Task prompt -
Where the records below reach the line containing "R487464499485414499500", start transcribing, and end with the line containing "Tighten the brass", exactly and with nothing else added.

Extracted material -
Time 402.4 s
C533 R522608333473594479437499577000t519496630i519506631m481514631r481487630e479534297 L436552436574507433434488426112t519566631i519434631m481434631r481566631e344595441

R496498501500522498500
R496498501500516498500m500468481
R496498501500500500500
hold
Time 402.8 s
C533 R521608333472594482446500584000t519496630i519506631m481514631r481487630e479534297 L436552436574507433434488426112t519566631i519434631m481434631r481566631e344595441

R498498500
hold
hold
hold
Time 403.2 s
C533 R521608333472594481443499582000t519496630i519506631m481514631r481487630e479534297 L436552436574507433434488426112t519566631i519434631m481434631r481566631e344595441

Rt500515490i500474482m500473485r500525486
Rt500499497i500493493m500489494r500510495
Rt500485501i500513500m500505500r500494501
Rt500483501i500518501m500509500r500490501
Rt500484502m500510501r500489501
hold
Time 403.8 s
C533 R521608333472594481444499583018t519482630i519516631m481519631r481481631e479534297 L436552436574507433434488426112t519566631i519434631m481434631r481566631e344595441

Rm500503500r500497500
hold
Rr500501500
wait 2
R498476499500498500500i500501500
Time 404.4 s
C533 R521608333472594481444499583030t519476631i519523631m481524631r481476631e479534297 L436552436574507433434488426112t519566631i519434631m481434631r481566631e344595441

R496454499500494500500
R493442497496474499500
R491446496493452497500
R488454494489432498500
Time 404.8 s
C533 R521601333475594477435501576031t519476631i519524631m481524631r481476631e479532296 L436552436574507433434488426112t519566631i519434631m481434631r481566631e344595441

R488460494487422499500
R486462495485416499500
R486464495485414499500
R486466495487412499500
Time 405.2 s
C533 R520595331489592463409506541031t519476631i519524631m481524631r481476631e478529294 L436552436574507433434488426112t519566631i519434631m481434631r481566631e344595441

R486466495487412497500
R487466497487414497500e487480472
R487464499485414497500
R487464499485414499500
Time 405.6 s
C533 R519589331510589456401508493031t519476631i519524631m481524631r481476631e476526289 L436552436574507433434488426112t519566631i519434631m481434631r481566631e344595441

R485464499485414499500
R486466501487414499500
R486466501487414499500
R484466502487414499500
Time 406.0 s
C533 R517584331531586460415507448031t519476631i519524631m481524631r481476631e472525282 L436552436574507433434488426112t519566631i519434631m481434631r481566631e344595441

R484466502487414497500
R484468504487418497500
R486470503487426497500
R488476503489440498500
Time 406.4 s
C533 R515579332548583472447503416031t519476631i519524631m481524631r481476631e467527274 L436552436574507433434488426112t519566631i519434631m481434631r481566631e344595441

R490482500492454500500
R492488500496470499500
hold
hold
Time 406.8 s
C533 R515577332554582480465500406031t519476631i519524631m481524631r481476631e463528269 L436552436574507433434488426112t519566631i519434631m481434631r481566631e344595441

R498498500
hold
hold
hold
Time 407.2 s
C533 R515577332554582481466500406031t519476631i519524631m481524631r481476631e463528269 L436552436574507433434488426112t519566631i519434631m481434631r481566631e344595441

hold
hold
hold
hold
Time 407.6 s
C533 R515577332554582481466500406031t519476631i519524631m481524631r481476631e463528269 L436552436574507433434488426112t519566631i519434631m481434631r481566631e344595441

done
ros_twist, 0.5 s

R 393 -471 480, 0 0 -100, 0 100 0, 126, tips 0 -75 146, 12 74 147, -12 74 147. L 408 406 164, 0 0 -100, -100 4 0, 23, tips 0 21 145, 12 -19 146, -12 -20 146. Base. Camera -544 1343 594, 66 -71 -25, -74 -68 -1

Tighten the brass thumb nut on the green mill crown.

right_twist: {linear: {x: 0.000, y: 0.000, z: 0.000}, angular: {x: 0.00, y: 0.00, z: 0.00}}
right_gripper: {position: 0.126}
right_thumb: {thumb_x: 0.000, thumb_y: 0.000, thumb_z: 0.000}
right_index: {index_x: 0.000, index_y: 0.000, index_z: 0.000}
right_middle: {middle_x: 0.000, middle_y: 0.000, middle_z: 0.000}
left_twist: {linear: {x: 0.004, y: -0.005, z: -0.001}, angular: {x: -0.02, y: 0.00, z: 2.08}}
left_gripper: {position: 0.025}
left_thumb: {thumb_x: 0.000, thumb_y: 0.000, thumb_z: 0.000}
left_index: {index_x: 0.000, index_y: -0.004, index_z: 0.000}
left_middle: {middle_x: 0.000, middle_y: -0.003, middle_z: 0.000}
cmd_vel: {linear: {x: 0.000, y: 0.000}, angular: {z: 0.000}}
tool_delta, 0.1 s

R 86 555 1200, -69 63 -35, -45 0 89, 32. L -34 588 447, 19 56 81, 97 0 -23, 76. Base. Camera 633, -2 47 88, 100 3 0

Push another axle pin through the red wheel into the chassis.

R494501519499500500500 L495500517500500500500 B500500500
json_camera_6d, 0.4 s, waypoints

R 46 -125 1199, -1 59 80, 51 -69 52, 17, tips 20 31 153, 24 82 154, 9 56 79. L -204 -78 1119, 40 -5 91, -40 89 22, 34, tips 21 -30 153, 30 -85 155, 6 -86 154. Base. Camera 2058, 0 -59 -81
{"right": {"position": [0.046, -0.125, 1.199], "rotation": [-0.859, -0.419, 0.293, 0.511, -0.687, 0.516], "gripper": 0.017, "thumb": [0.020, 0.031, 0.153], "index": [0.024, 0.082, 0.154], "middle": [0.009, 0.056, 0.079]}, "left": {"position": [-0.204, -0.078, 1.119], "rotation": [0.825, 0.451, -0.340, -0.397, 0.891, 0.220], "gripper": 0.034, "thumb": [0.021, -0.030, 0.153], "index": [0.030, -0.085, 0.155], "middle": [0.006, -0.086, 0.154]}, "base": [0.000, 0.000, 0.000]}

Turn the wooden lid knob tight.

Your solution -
R487464499485414499500
Time 405.6 s
C533 R519589331510589456401508493031t519476631i519524631m481524631r481476631e476526289 L436552436574507433434488426112t519566631i519434631m481434631r481566631e344595441

R485464499485414499500
R486466501487414499500
R486466501487414499500
R484466502487414499500
Time 406.0 s
C533 R517584331531586460415507448031t519476631i519524631m481524631r481476631e472525282 L436552436574507433434488426112t519566631i519434631m481434631r481566631e344595441

R484466502487414497500
R484468504487418497500
R486470503487426497500
R488476503489440498500
Time 406.4 s
C533 R515579332548583472447503416031t519476631i519524631m481524631r481476631e467527274 L436552436574507433434488426112t519566631i519434631m481434631r481566631e344595441

R490482500492454500500
R492488500496470499500
hold
hold
Time 406.8 s
C533 R515577332554582480465500406031t519476631i519524631m481524631r481476631e463528269 L436552436574507433434488426112t519566631i519434631m481434631r481566631e344595441

R498498500
hold
hold
hold
Time 407.2 s
C533 R515577332554582481466500406031t519476631i519524631m481524631r481476631e463528269 L436552436574507433434488426112t519566631i519434631m481434631r481566631e344595441

hold
hold
hold
hold
Time 407.6 s
C533 R515577332554582481466500406031t519476631i519524631m481524631r481476631e463528269 L436552436574507433434488426112t519566631i519434631m481434631r481566631e344595441

done
ros_twist, 0.5 s

R 393 -471 480, 0 0 -100, 0 100 0, 126, tips 0 -75 146, 12 74 147, -12 74 147. L 408 406 164, 0 0 -100, -100 4 0, 23, tips 0 21 145, 12 -19 146, -12 -20 146. Base. Camera -544 1343 594, 66 -71 -25, -74 -68 -1

Tighten the brass thumb nut on the green mill crown.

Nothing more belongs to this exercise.